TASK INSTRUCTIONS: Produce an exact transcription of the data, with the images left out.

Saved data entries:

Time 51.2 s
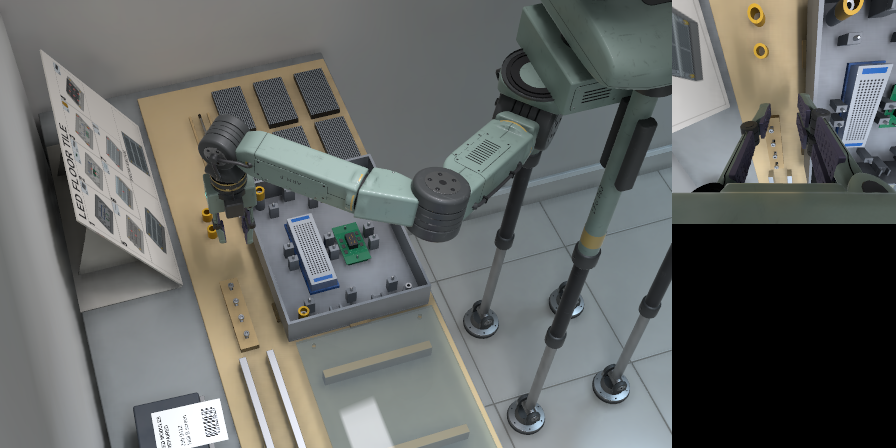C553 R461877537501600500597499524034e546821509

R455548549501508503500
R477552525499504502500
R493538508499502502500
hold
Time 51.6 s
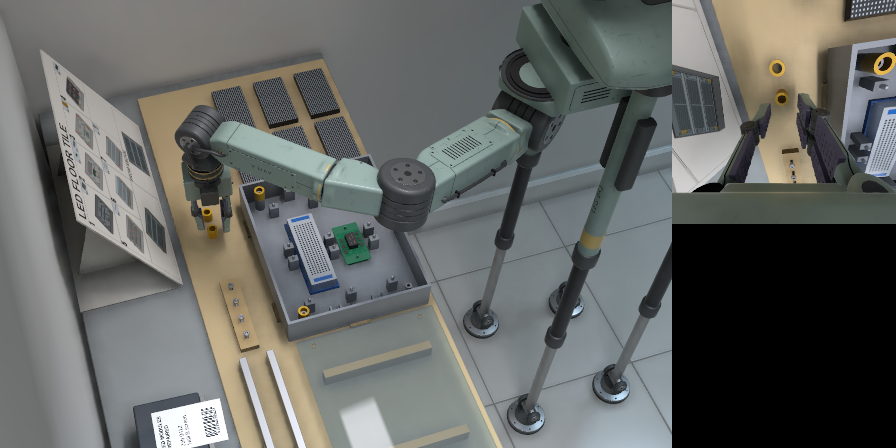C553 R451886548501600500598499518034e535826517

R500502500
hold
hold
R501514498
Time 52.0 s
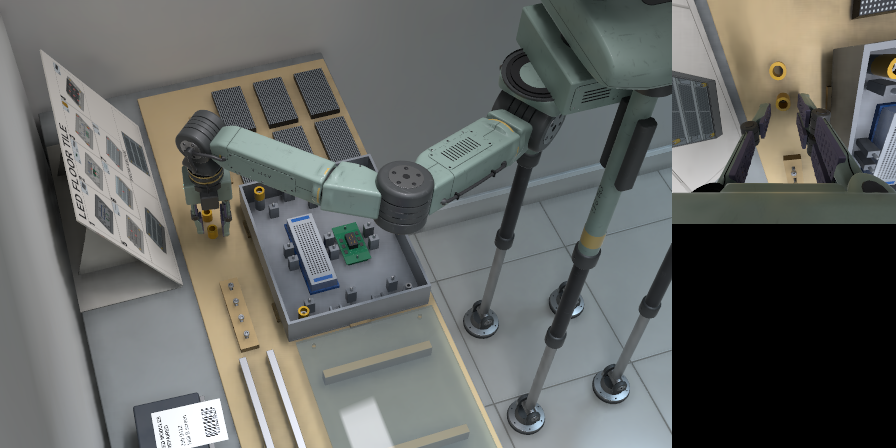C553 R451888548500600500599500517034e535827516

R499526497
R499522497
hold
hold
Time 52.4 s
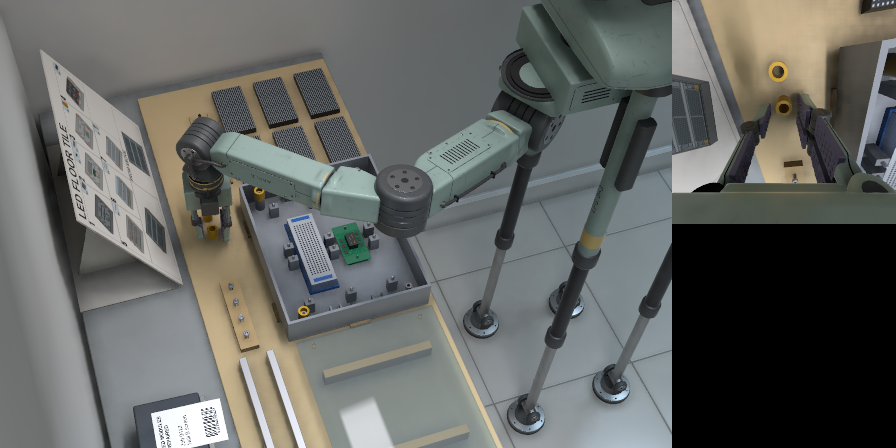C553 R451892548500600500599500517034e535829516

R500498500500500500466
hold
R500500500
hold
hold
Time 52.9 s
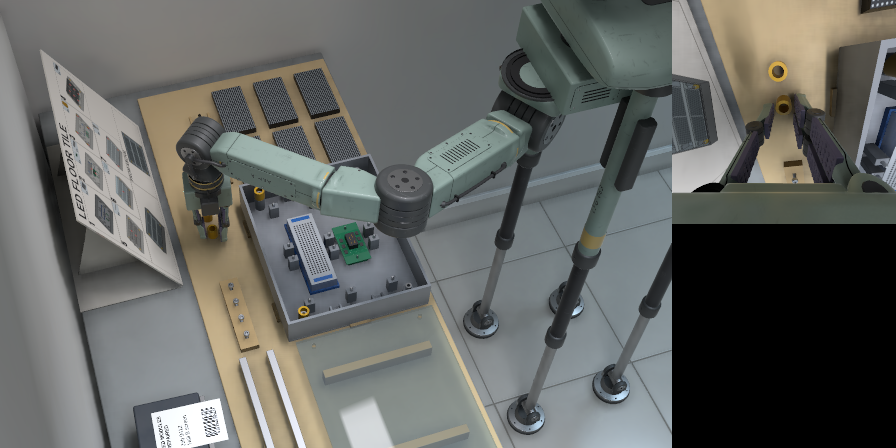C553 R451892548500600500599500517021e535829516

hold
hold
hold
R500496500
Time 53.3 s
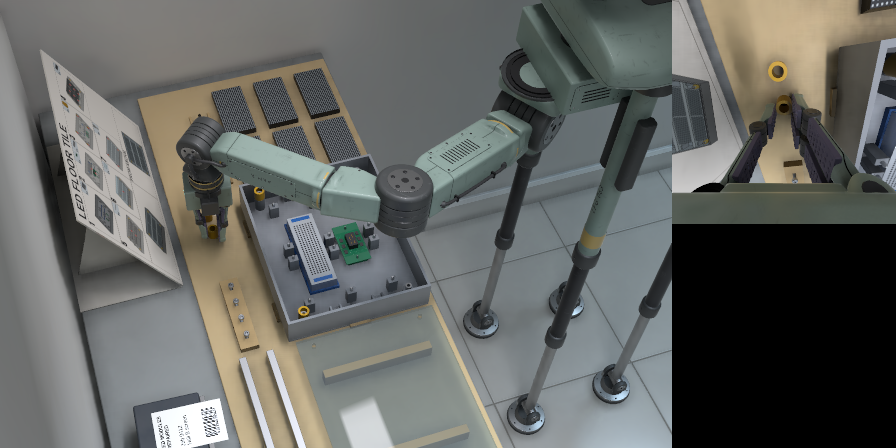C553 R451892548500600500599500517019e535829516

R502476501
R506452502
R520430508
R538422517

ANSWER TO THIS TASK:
Time 51.2 s
C553 R461877537501600500597499524034e546821509

R455548549501508503500
R477552525499504502500
R493538508499502502500
hold
Time 51.6 s
C553 R451886548501600500598499518034e535826517

R500502500
hold
hold
R501514498
Time 52.0 s
C553 R451888548500600500599500517034e535827516

R499526497
R499522497
hold
hold
Time 52.4 s
C553 R451892548500600500599500517034e535829516

R500498500500500500466
hold
R500500500
hold
hold
Time 52.9 s
C553 R451892548500600500599500517021e535829516

hold
hold
hold
R500496500
Time 53.3 s
C553 R451892548500600500599500517019e535829516

R502476501
R506452502
R520430508
R538422517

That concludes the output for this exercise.